TL;DR All code examples are available on github.
RDD to Dataset
Dataset API combines best of RDD and DataFrame API’s in one API. Many API’s in Dataset mimic the RDD API though they differ a lot in the implementation. So most of RDD code can be easily ported to Dataset API. In this post, I will be sharing few code snippets to show how a given code in RDD API can be written in Dataset API.
##1. Loading Text Data
RDD
val rdd = sparkContext.textFile("src/main/resources/data.txt")
Dataset
val ds = sparkSession.read.text("src/main/resources/data.txt")
2. Calculating count
###RDD
rdd.count()
Dataset
ds.count()
3. WordCount Example
RDD
val wordsRDD = rdd.flatMap(value => value.split("\\s+"))
val wordsPair = wordsRDD.map(word => (word,1))
val wordCount = wordsPair.reduceByKey(_+_)
Dataset
import sparkSession.implicits._
val wordsDs = ds.flatMap(value => value.split("\\s+"))
val wordsPairDs = wordsDs.groupByKey(value => value)
val wordCountDs = wordsPairDs.count()
4. Caching
RDD
rdd.cache()
Dataset
ds.cache()
5. Filter
RDD
val filteredRDD = wordsRDD.filter(value => value =="hello")
Dataset
val filteredDS = wordsDs.filter(value => value =="hello")
6. Map Partitions
RDD
val mapPartitionsRDD = rdd.mapPartitions(iterator => List(iterator.count(value => true)).iterator)
Dataset
val mapPartitionsDs = ds.mapPartitions(iterator => List(iterator.count(value => true)).iterator)
7. reduceByKey
RDD
val reduceCountByRDD = wordsPair.reduceByKey(_+_)
Dataset
val reduceCountByDs = wordsPairDs.mapGroups((key,values) =>(key,values.length))
7. Conversions
RDD
val dsToRDD = ds.rdd
Dataset
Converting a RDD to dataframe is little bit work as we need to specify the schema.

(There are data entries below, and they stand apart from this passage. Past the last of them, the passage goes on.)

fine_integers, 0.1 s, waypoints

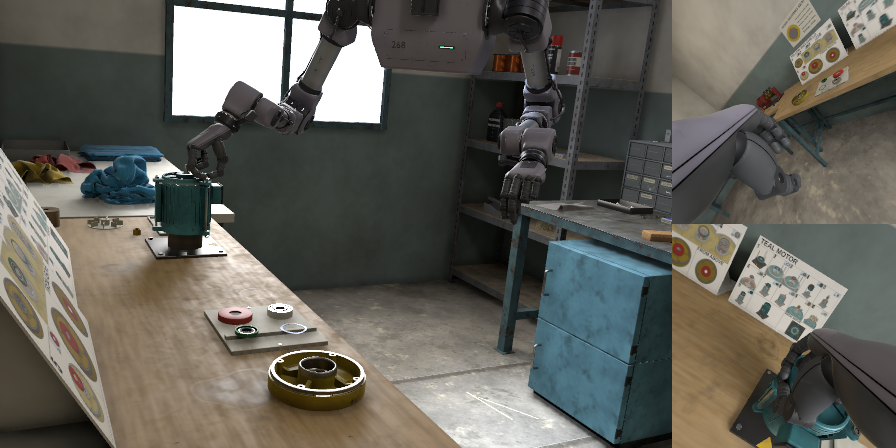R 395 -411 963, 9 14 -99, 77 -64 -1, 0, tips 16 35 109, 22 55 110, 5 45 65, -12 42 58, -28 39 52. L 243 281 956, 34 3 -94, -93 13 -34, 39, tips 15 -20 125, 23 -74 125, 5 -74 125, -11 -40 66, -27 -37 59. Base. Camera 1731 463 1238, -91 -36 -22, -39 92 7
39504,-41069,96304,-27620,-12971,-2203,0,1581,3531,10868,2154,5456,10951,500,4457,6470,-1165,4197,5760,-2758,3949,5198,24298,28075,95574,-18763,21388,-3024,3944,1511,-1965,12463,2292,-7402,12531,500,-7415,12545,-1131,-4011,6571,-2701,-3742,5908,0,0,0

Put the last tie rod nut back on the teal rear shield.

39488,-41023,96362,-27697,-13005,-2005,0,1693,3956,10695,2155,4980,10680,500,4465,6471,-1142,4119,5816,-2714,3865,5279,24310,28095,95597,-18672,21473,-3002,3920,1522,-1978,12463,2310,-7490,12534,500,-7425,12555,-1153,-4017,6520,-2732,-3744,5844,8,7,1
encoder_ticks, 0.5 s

Here we are showing how to convert RDD[String] to DataFrame[String].
val rddStringToRowRDD = rdd.map(value => Row(value))

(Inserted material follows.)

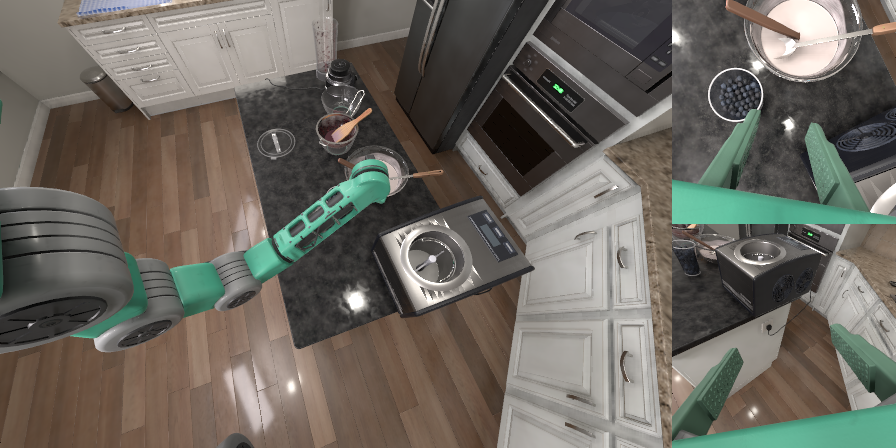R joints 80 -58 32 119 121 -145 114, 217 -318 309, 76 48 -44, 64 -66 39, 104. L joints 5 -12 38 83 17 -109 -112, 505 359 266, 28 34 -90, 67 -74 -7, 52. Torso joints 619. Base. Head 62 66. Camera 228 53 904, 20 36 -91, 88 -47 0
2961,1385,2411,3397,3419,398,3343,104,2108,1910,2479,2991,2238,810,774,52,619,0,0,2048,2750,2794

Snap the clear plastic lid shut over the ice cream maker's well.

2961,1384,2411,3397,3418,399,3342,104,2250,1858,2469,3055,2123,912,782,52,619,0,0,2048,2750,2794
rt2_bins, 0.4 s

val dfschema = StructType(Array(StructField("value",StringType)))
val rddToDF = sparkSession.createDataFrame(rddStringToRowRDD,dfschema)
val rDDToDataSet = rddToDF.as[String]
##8. Double Based Operations
RDD
val doubleRDD = sparkContext.makeRDD(List(1.0,5.0,8.9,9.0))
val rddSum =doubleRDD.sum()
val rddMean = doubleRDD.mean()
Dataset
val rowRDD = doubleRDD.map(value => Row.fromSeq(List(value)))
val schema = StructType(Array(StructField("value",DoubleType)))
val doubleDS = sparkSession.createDataFrame(rowRDD,schema)
import org.apache.spark.sql.functions._
doubleDS.agg(sum("value"))
doubleDS.agg(mean("value"))
##9. Reduce API
RDD
val rddReduce = doubleRDD.reduce((a,b) => a +b)
Dataset
val dsReduce = doubleDS.reduce((row1,row2) =>Row(row1.getDouble(0) + row2.getDouble(0)))
You can access complete code here.
The above code samples show how to move your RDD based code base to new Dataset API. Though it doesn’t cover complete RDD API, it should give you fair idea about how RDD and Dataframe API’s are related.